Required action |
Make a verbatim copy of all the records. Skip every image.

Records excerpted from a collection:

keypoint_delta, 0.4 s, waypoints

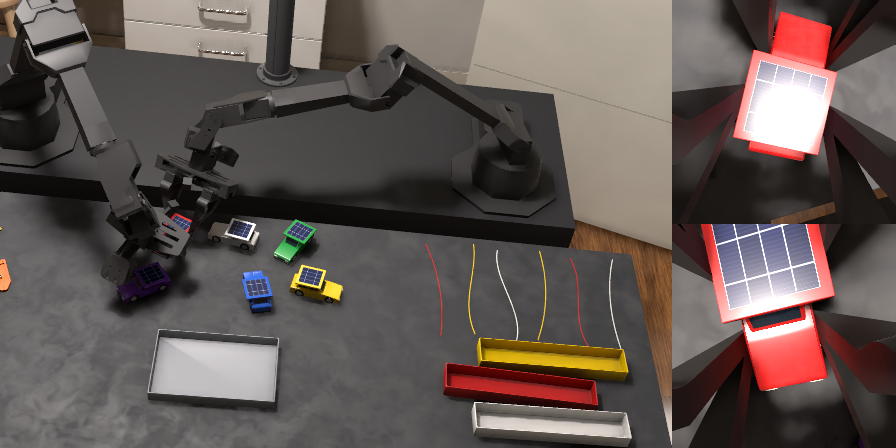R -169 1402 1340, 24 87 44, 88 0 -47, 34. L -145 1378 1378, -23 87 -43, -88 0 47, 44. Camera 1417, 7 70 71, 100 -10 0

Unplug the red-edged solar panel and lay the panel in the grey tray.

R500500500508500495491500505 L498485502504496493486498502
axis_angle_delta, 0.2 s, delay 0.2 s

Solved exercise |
keypoint_delta, 0.4 s, waypoints

R -169 1402 1340, 24 87 44, 88 0 -47, 34. L -145 1378 1378, -23 87 -43, -88 0 47, 44. Camera 1417, 7 70 71, 100 -10 0

Unplug the red-edged solar panel and lay the panel in the grey tray.

R500500500508500495491500505 L498485502504496493486498502
axis_angle_delta, 0.2 s, delay 0.2 s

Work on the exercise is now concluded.